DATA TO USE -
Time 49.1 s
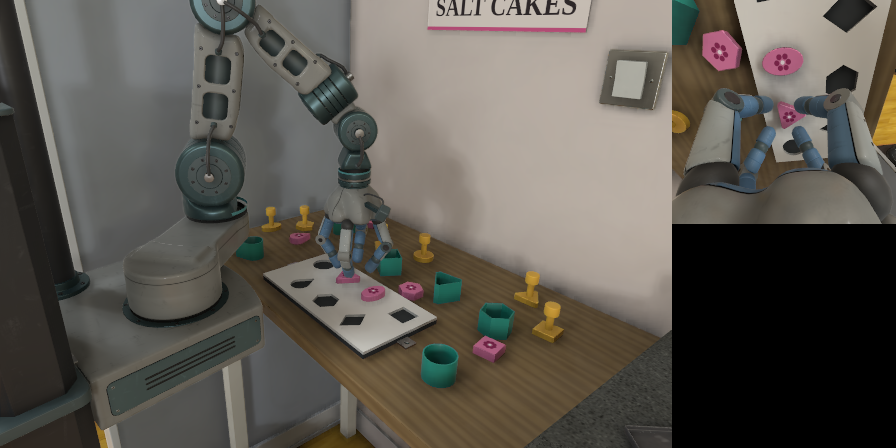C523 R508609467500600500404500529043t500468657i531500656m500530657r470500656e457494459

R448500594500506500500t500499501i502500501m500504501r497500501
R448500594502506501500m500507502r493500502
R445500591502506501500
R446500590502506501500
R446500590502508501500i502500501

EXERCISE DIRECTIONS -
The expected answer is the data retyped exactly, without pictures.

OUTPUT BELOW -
Time 49.1 s
C523 R508609467500600500404500529043t500468657i531500656m500530657r470500656e457494459

R448500594500506500500t500499501i502500501m500504501r497500501
R448500594502506501500m500507502r493500502
R445500591502506501500
R446500590502506501500
R446500590502508501500i502500501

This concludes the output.